Nous donnons raison à l'idée de Taniouk, qui se résume en ce que « le regret sur l'idée de l'unité de l'homme et de son milieu -et, par conséquent, de l'homme et de la société - conduit le personnage du prophète à son dédoublement tragique, jusqu'aux symboles et intonations fatales»4. Les actes humains ont leurs

conséquences qui les justifient ou bien les rejettent. Tout en envisageant la vie comme un théâtre dans lequel le nouveau Messie joue le rôle d'un protagoniste, Vynnytchenko veut nous montrer à travers la fin de son Messie s'il est vrai ou faux. Dans la scène de la mort-ascension d'Amare, l'écrivain prive définitivement le prophète de sa sainteté. Ayant perdu son don il devient l'otage de sa propre foi, un jouet inutile qui empêche l'élite technocratique de réaliser ses plans.

Le personnage ambivalent de la pièce de Vynnytchenko peut être comparé à Becket, le héros équivoque de la pièce « costumée » de Jean Anouilh, ainsi qu'à Goetz, protagoniste du Diable et le Bon Dieu de Sartre. Les deux premières œuvres explorent les mêmes problèmes de l'amour, de l'amitié, et du devoir fatidique au nom duquel on renonce à son bonheur personnel.

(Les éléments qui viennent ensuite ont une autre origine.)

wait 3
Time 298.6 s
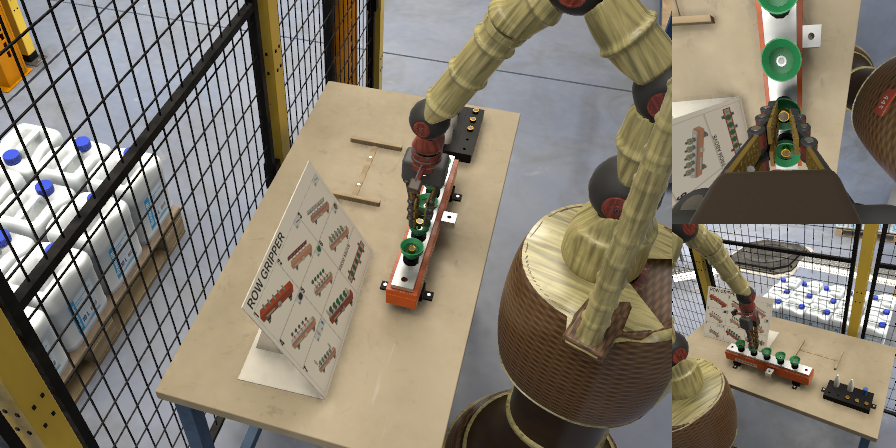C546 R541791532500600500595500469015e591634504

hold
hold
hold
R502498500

Comme son homologue ukrainien, Becket, tout en parlant du mépris envers la richesse et le luxe, s'y adonne volontiers. Nous observons ici, néanmoins, une voie inverse : de la richesse, de la débauche à l'ascétisme et à la foi en Dieu ; tandis que dans Le Prophète la voie est contraire - de la pauvreté jusqu'au service au pouvoir de l'argent, ce qui a conduit Amare, en définitive, à la nécessité de sacrifier sa vie au nom de l'idée. Si Amare a eu l'intention de concilier la force de la foi et celle de l'argent, le message de la parole de Dieu et celui de l'amour charnel, pour Thomas Becket, par contre, la mission de service de Dieu et celle du roi d'Angleterre sont contradictoires : « si je deviens archevêque, je ne pourrai plus être votre ami... Je ne saurai servir Dieu et vous! »5. Le sujet de Becket est simple : la « conversion » de Becket à « aimer l'honneur de Dieu » lorsqu'il a été fait archevêque par son ami et son ancien compagnon de débauche le roi Henri II. Archevêque malgré lui, Thomas prend en effet son rôle au sérieux : il se sent confident de « l'honneur de Dieu » et défend âprement ses droits contre l'autorité royale. Il doit même fuir en France pour échapper à la vengeance du roi. Les deux hommes essaieront même de se réconcilier, car c'est le roi qui tend inconsciemment vers Thomas comme vers une personnalité extraordinaire qui cache à tout le monde le secret de son âme ; mais ce sera en vain. Anouilh réaffirme par là l'absurdité des plus nobles combats. Becket est voué à défendre la cause de Dieu, mais quelle que soit son intransigeance, comme le remarque Morvan Lebesque, « il est assez honnête pour ne pas la confondre avec la sainteté »6.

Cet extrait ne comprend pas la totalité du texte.